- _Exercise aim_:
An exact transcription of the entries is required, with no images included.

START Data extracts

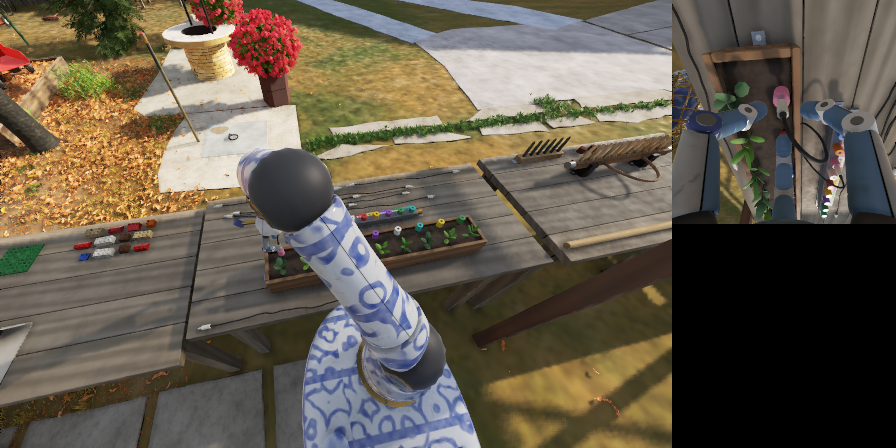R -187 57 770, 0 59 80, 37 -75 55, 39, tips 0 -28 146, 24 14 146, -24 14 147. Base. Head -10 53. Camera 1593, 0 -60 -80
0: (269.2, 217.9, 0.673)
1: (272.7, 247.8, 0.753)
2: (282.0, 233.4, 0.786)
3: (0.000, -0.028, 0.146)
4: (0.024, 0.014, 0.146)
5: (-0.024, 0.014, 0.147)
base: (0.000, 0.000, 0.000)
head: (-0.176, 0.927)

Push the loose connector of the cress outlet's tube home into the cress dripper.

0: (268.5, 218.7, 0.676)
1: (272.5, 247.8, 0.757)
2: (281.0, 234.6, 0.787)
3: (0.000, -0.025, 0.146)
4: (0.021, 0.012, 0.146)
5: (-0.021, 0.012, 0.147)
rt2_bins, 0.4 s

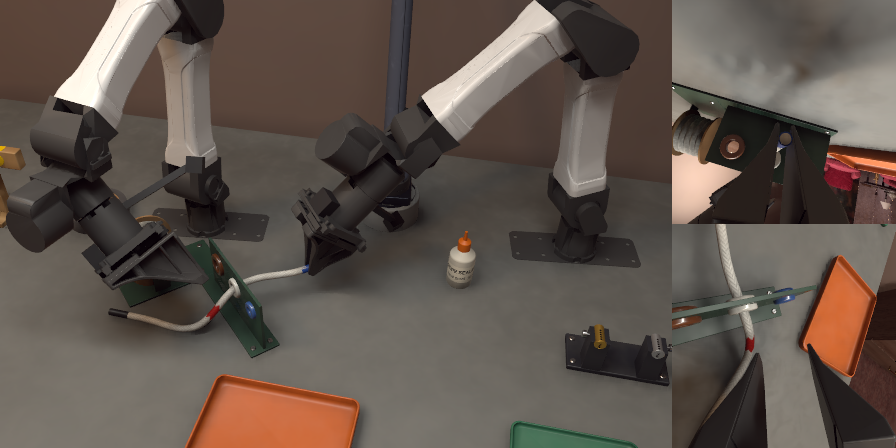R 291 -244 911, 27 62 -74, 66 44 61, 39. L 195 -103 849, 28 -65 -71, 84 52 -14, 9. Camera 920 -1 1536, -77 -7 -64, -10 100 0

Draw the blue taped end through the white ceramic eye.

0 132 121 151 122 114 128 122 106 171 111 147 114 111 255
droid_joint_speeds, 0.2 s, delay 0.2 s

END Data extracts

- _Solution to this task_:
R -187 57 770, 0 59 80, 37 -75 55, 39, tips 0 -28 146, 24 14 146, -24 14 147. Base. Head -10 53. Camera 1593, 0 -60 -80
0: (269.2, 217.9, 0.673)
1: (272.7, 247.8, 0.753)
2: (282.0, 233.4, 0.786)
3: (0.000, -0.028, 0.146)
4: (0.024, 0.014, 0.146)
5: (-0.024, 0.014, 0.147)
base: (0.000, 0.000, 0.000)
head: (-0.176, 0.927)

Push the loose connector of the cress outlet's tube home into the cress dripper.

0: (268.5, 218.7, 0.676)
1: (272.5, 247.8, 0.757)
2: (281.0, 234.6, 0.787)
3: (0.000, -0.025, 0.146)
4: (0.021, 0.012, 0.146)
5: (-0.021, 0.012, 0.147)
rt2_bins, 0.4 s

R 291 -244 911, 27 62 -74, 66 44 61, 39. L 195 -103 849, 28 -65 -71, 84 52 -14, 9. Camera 920 -1 1536, -77 -7 -64, -10 100 0

Draw the blue taped end through the white ceramic eye.

0 132 121 151 122 114 128 122 106 171 111 147 114 111 255
droid_joint_speeds, 0.2 s, delay 0.2 s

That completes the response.